Todos eles, movidos por vontades diferentes e visões de mundo distintas, nutrem de uma linha em comum que mudou suas vidas para sempre: apesar de não estarem no mesmo lugar, a balada mais famosa do local, Babylon, se torna alvo de um atirador que mata várias pessoas e ecoa os contínuos crimes de ódio sofridos pela comunidade queer. A cena em questão, que conclui o episódio piloto, é feita com tanta pungência e necessidade para compreendermos que a realidade não é uma colher de açúcar, que Dunn, aliado a uma equipe talentosíssima, não precisa mostrar o que aconteceu, e sim induzir o espectador a compreender e a premeditar os eventos futuros.

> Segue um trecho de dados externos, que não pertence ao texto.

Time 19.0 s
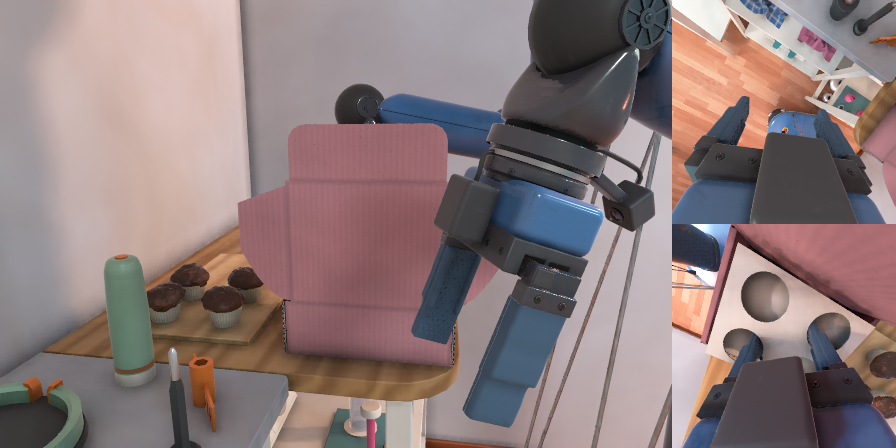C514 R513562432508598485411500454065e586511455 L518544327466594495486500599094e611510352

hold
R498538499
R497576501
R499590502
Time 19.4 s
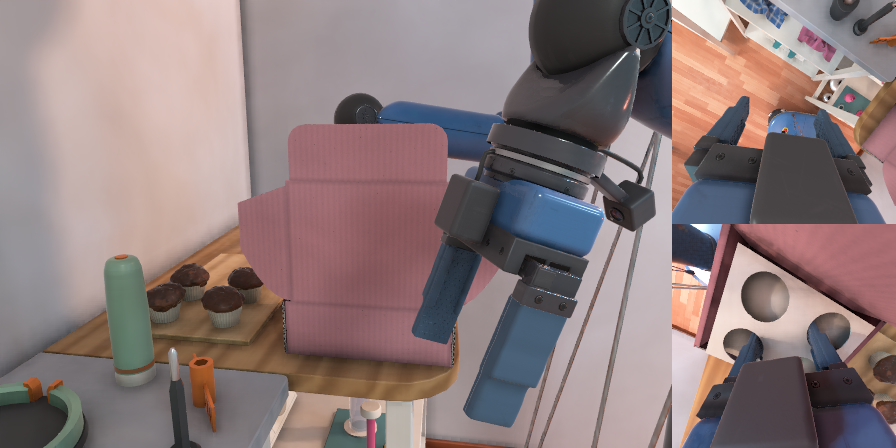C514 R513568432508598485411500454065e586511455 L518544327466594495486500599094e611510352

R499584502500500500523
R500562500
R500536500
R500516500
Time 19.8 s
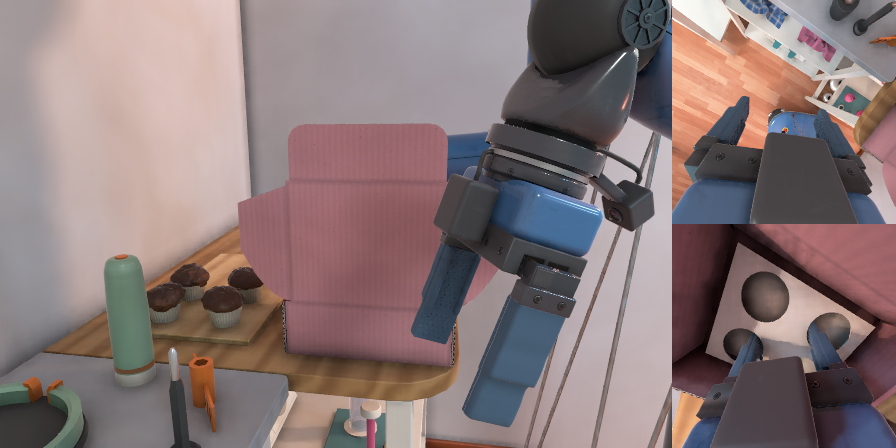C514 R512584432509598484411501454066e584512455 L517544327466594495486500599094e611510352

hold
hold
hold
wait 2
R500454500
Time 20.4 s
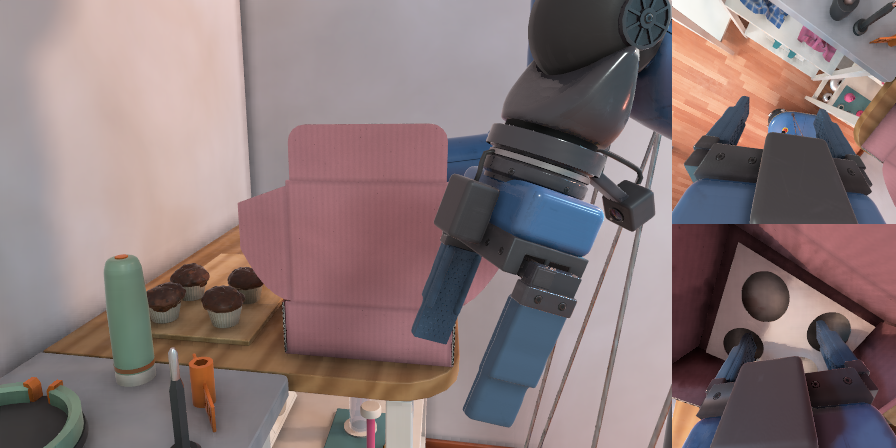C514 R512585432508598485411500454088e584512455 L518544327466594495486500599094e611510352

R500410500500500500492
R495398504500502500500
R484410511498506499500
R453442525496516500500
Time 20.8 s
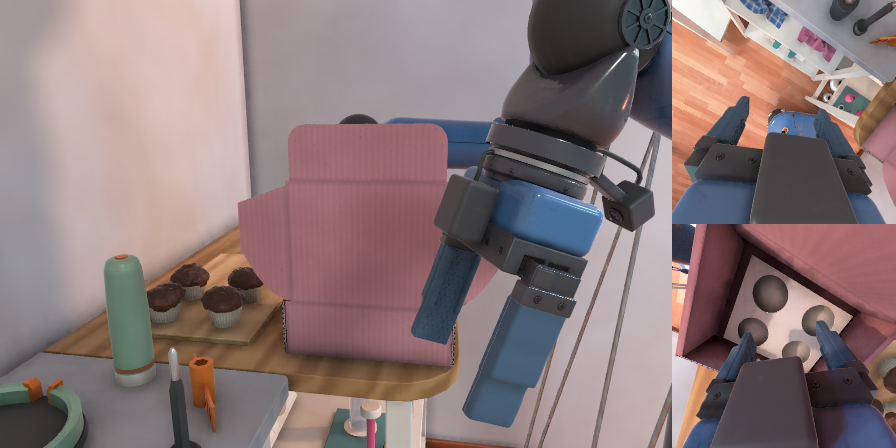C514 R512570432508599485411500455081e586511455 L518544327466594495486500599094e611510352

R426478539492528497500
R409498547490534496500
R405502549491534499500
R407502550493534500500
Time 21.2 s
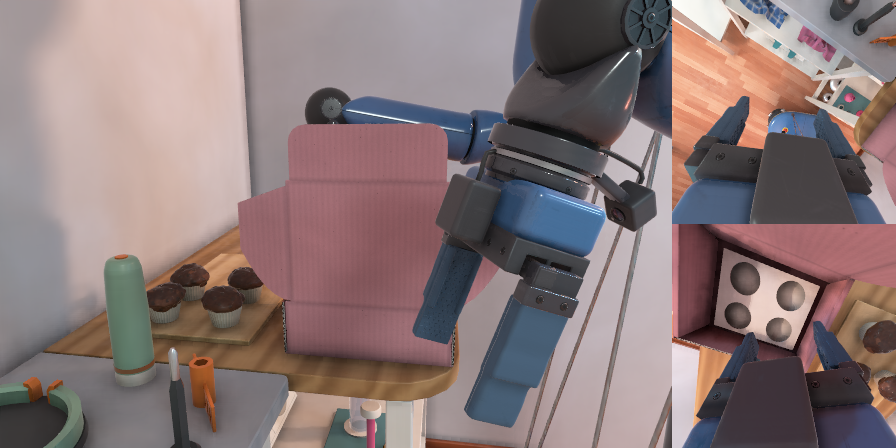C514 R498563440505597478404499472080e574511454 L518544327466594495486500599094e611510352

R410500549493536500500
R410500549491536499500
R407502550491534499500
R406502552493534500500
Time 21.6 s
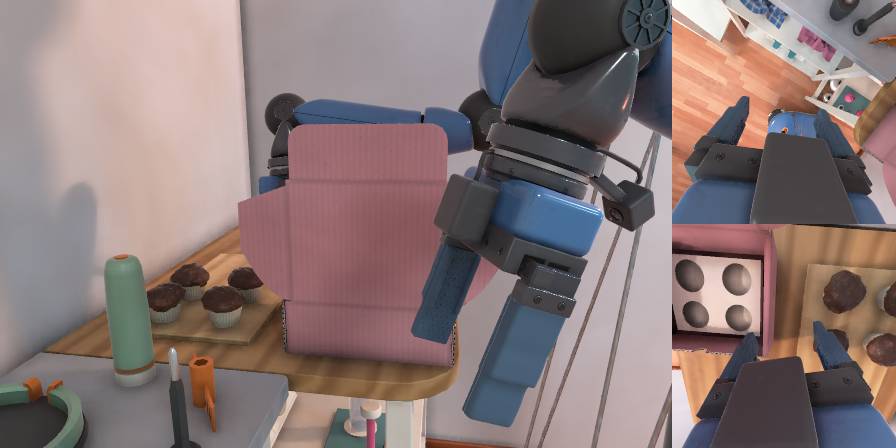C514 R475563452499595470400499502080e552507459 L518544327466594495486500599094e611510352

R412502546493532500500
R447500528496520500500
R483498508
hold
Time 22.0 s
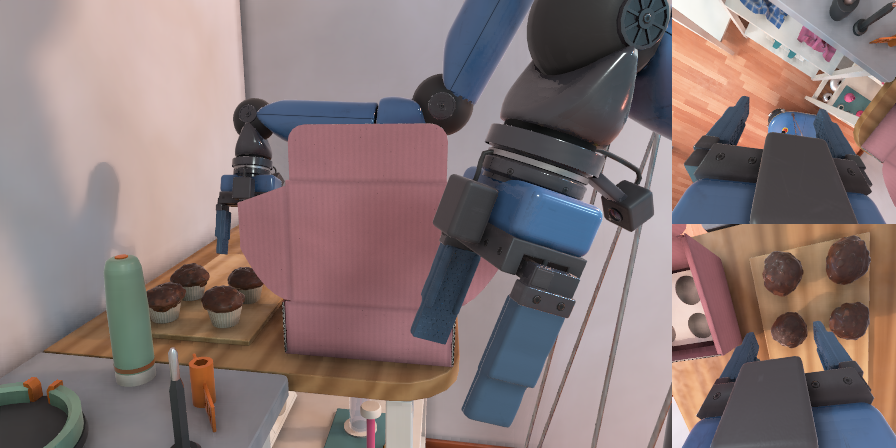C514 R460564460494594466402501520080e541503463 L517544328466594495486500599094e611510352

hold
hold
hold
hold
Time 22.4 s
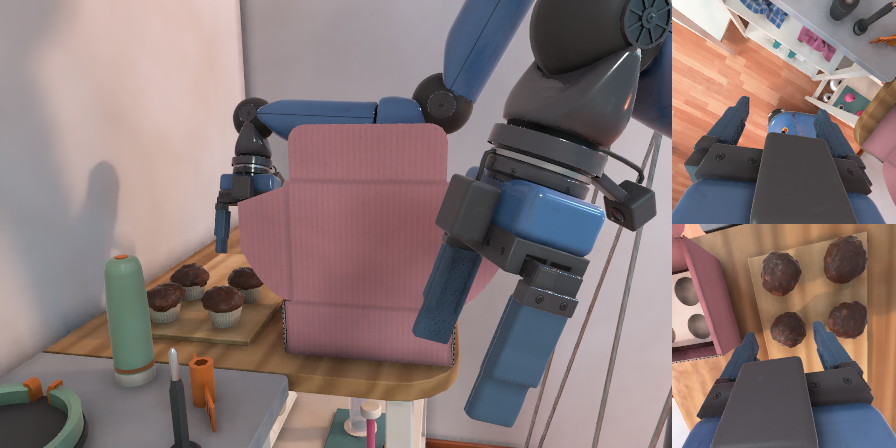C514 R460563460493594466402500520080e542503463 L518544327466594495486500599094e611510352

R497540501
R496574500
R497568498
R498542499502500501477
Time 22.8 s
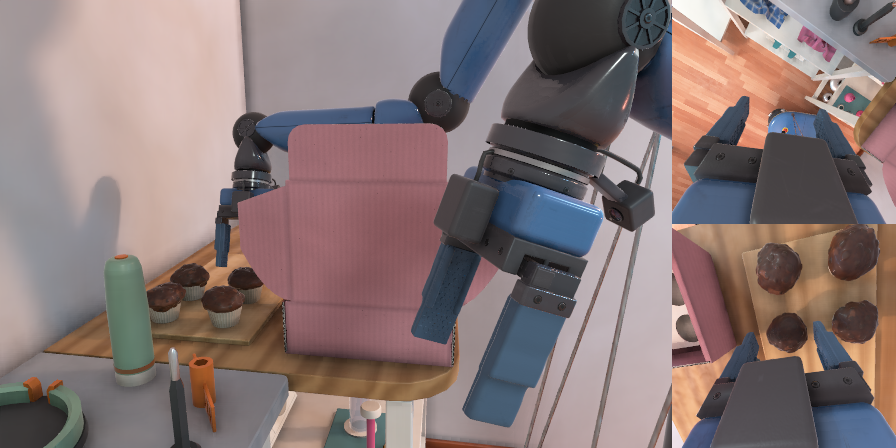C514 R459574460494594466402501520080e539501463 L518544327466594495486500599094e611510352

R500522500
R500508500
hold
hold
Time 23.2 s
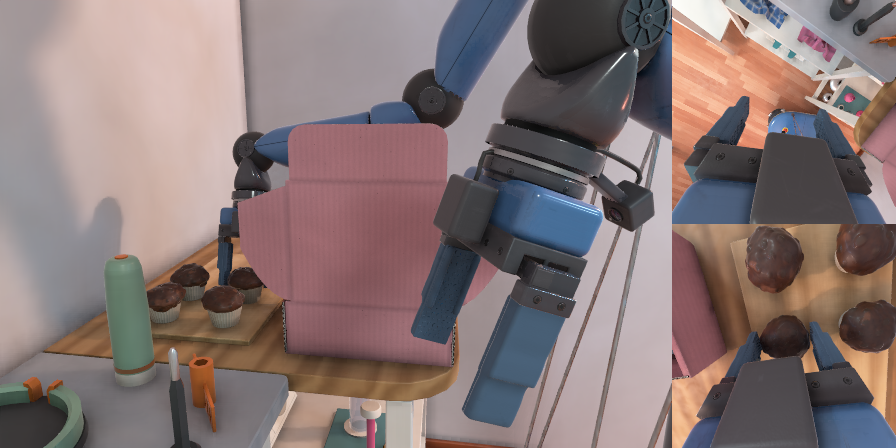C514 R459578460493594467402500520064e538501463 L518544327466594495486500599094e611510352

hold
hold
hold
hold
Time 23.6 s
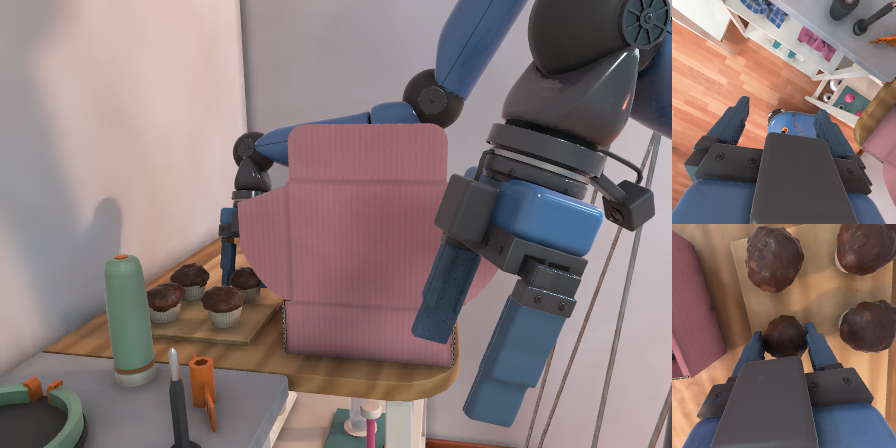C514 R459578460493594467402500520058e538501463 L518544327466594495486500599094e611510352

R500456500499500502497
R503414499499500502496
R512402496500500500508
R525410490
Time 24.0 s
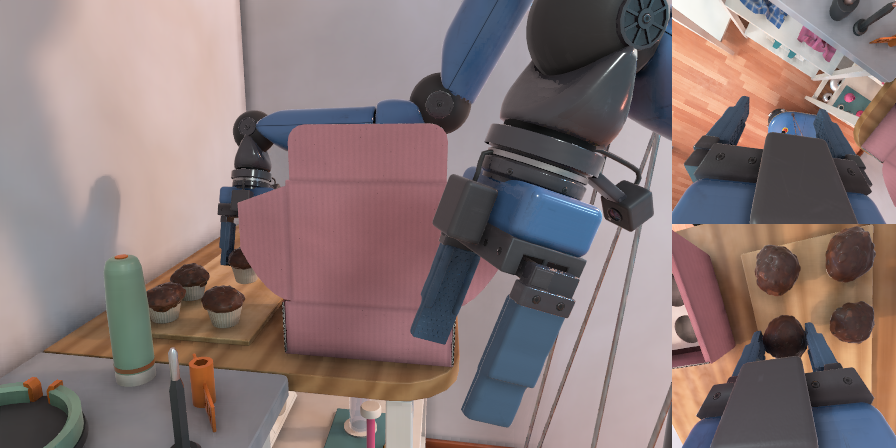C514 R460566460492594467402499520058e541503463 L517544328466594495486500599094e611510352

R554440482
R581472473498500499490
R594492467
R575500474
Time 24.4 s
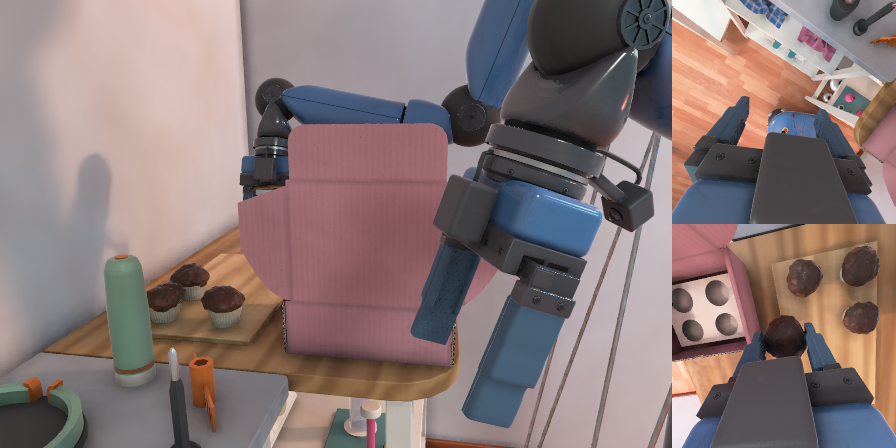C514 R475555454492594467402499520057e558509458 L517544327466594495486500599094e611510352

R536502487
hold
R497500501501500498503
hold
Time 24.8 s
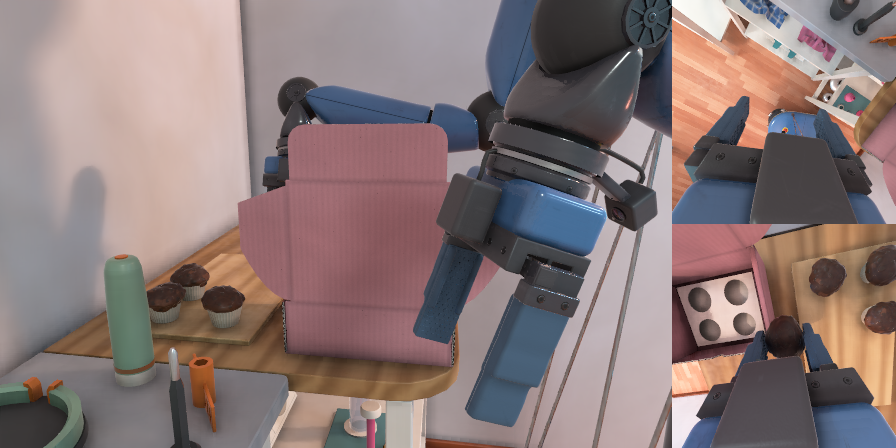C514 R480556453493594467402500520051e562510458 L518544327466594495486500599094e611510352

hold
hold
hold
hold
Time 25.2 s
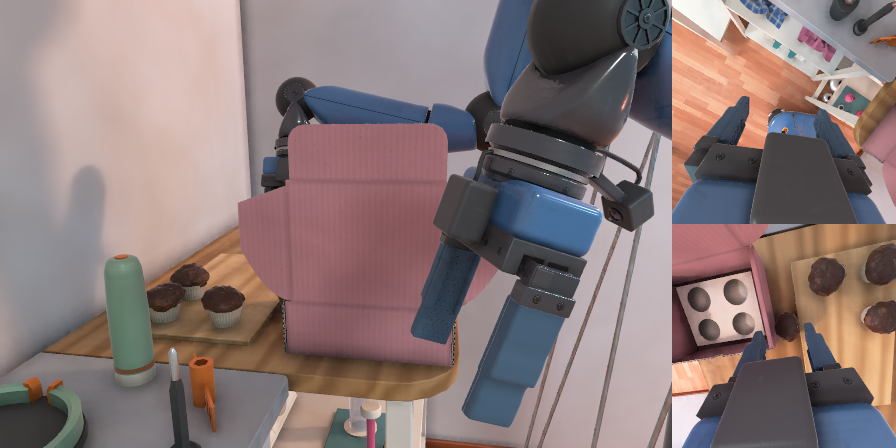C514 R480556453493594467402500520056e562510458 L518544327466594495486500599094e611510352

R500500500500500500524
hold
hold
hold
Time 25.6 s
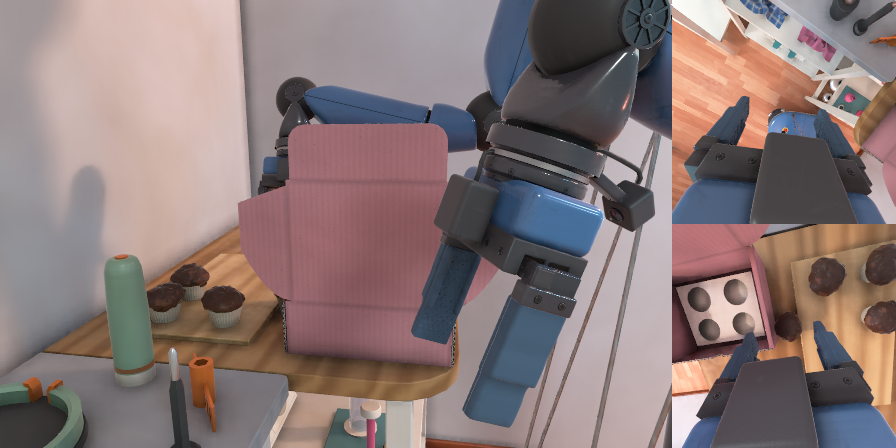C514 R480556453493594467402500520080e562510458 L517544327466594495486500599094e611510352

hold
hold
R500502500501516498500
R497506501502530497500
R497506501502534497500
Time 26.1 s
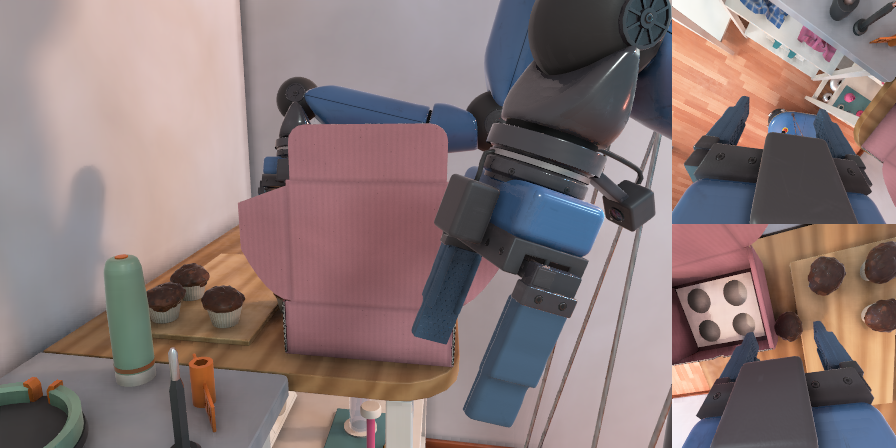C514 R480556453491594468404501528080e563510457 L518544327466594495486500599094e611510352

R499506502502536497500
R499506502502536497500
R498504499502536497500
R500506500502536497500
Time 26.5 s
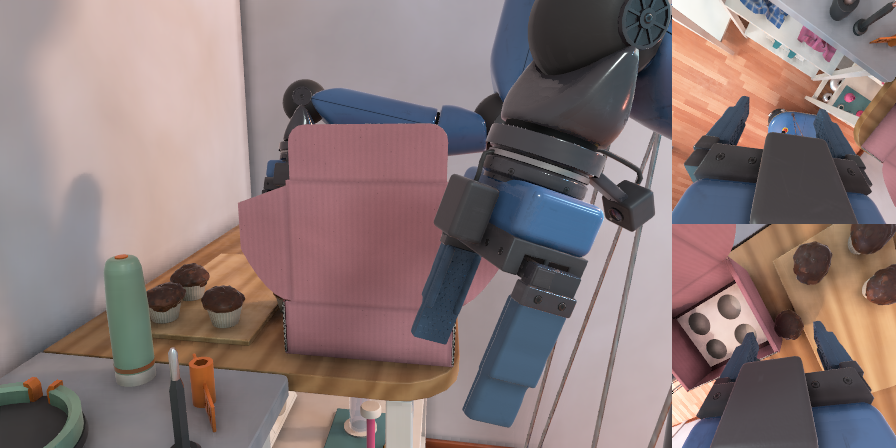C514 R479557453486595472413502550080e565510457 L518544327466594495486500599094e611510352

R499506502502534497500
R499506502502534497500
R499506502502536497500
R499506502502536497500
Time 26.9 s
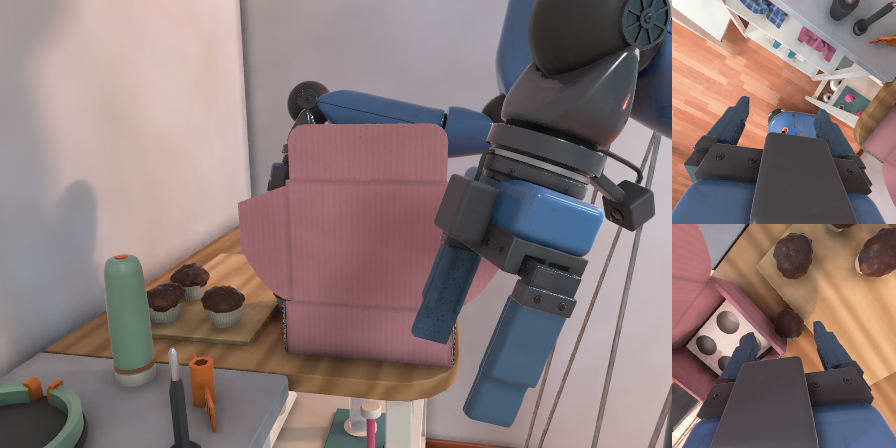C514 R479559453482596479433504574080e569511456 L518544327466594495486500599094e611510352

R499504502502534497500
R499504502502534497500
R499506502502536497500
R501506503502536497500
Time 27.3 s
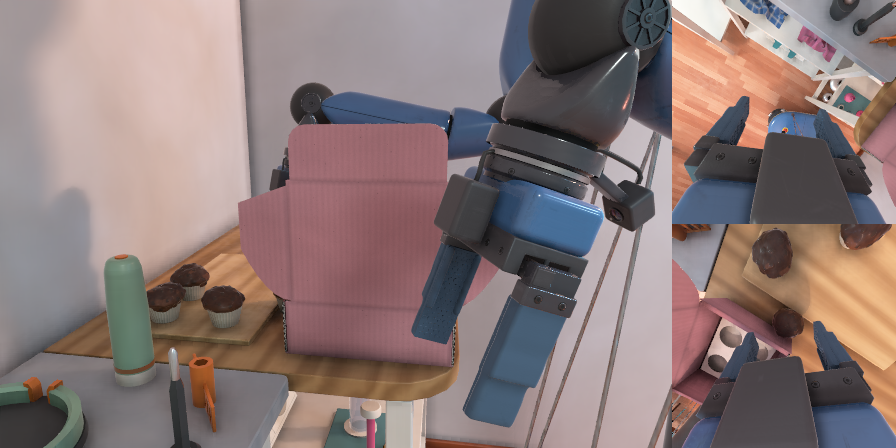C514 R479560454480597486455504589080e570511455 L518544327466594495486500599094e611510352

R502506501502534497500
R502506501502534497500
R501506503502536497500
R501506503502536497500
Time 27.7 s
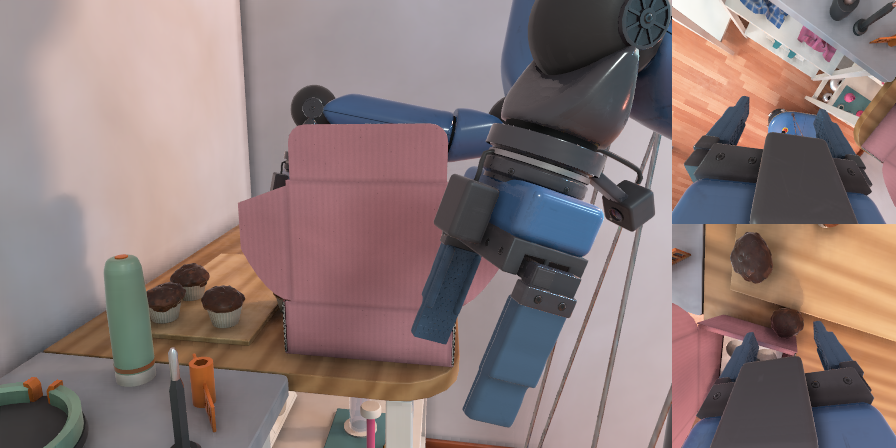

Se a condução de Dunn é exímia, o elenco nos envolve com performances espetacular, oscilando do drama à comédia através de diálogos certeiros e de uma naturalidade assustadora. Afastando-se dos maneirismos novelescos, como encontramos em outras iterações do gênero, a ideia aqui é mostrar que o luto e o trauma não são sentidos da mesma maneira por todo mundo, e sim de formas diferentes que levam as pessoas a buscarem uma válvula de escape no sexo, ou em entorpecentes, ou até mesmo na arte – algo que acontece quando não há mais um prospecto palpável para os dias que virão. Brodie, por exemplo, se volta para a celebração da vida através de festas que irão unir a comunidade, enquanto Ruthie mergulha de cabeça na masturbação compulsória para tentar sentir alguma coisa; Mingus é arremessado para um arco de amadurecimento mandatório que distorce a realidade que vive com força inigualável.

O reboot de Queer as Folk contraria as nossas expectativas ao se apresentar como uma ótima série. Mesmo que não chegue aos pés do original, a produção permite um outro olhar sobre a experiência LGTBQIA+ no mundo em que vivemos – e merece nossa atenção pela condução cautelosa, bela e impressionante de Dunn e de um elenco estelar.